Abstract
Huyang Xie1,2,*, Yu Zhu1,2,*, Huimin An1,2,*, Hongkai Wang1,2, Yao Zhu1,2, Hangcheng Fu3, Zewei Wang3, Qiang Fu3, Jiejie Xu3, Dingwei Ye1,2
1Department of Urology, Fudan University Shanghai Cancer Center, Shanghai, China
2Department of Oncology, Shanghai Medical College, Fudan University, Shanghai, China
3Department of Biochemistry and Molecular Biology, School of Basic Medical Sciences, Fudan University, Shanghai, China
*These authors have contributed equally to this work
Correspondence to:
Jiejie Xu, email: [email protected]
Dingwei Ye, email: [email protected]
Keywords: clear cell renal cell carcinoma, B4GALT1, overall survival, prognostic biomarker, nomogram
Received: December 16, 2015 Accepted: March 28, 2016 Published: April 15, 2016
ABSTRACT
B4GALT1 is one of seven beta-1, 4-galactosyltransferase (B4GALT) genes, which has distinct functions in various malignances. Here, we evaluate the association of B4GALT1 expression with oncologic outcome in patients with non-metastatic clear cell renal cell carcinoma (ccRCC). A retrospective analysis of 438 patients with non-metastatic ccRCC at two academic medical centers between 2005 and 2009 was performed. The first cohort with 207 patients was treated as training cohort and the other as validation cohort. Tissue microarrays (TMAs) were created in triplicate from formalin-fixed, paraffin embedded specimens. Immunohistochemistry (IHC) was performed and the association of B4GALT1 expression with standard pathologic features and prognosis were evaluated. B4GALT1 expression was significantly associated with tumor T stage (P<0.001 and P<0.001, respectively), Fuhrman grade (P<0.001 and P<0.001, respectively) and necrosis (P=0.021 and P=0.002, respectively) in both training and validation cohorts. And high B4GALT1 expression indicated poor overall survival (OS) (P<0.001 and P<0.001, respectively) in the two cohorts.

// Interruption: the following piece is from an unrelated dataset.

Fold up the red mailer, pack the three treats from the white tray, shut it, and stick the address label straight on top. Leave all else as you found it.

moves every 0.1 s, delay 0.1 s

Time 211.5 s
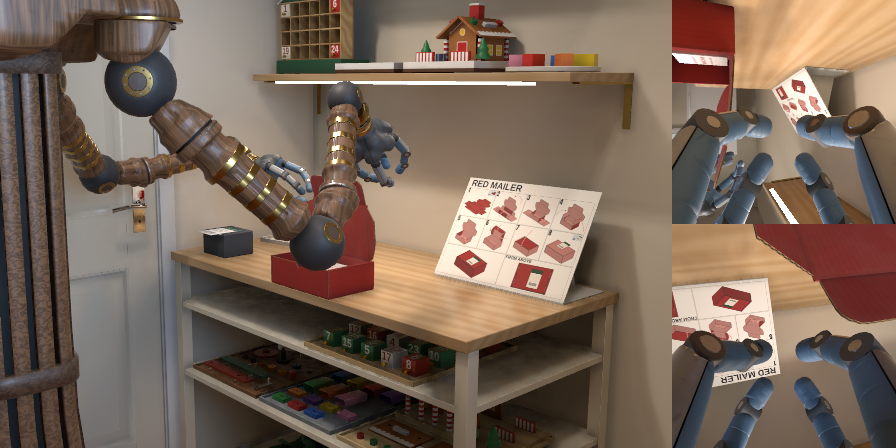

Furthermore, B4GALT1 expression was identified as an independent adverse prognostic factor for survival (P=0.007 and P=0.002, respectively). Moreover, the accuracy of established prognostic models was improved when B4GALT1 expression was added. Therefore, a predictive nomogram was generated with identified independent prognosticators to assess patients’ OS at 5 and 10 years. Increased B4GALT1 expression is a potential independent adverse prognostic factor for OS in patients with non-metastatic ccRCC.
INTRODUCTION
Clear cell renal cell carcinoma (ccRCC) is the most common subtype of kidney cancer and its incidence is increasing by 2.5% annually all over the world [1]. As reported in the latest cancer statistics, kidney cancer is one of the ten most common cancers in the US [2]. Although the diagnosis and treatment of ccRCC is evolving continuously, about 20% to 30% patients present with metastases at initial diagnosis. In addition, a third of patients after curable resection of the tumors progress to metastatic disease or experience local recurrence during long term follow-up [3]. However, metastatic ccRCC which is highly resistant to radiotherapy and chemotherapy, has a poor prognosis that 5-year survival rate is less than 10% [4]. Currently, several clinical and pathological factors, including TNM stage, Fuhrman nuclear grade, ECOG performance status (ECOG-PS) and tumor necrosis, are widely used for RCC prognosis. And some integrated prognostic models based on these factors has been established to predict patients’ clinical outcome, such as University of California Integrated Staging System (UISS) and Mayo Clinic stage, size, grade and necrosis score (SSIGN) [5]. Since RCC is a complex, heterogeneous disease, the use of these predictors and integrated models are not always particularly accurate. Moreover, the clinical significance of biological markers is underestimated at most time. Combining them with the conventional clinicopathological predictors might improve current prognostic models.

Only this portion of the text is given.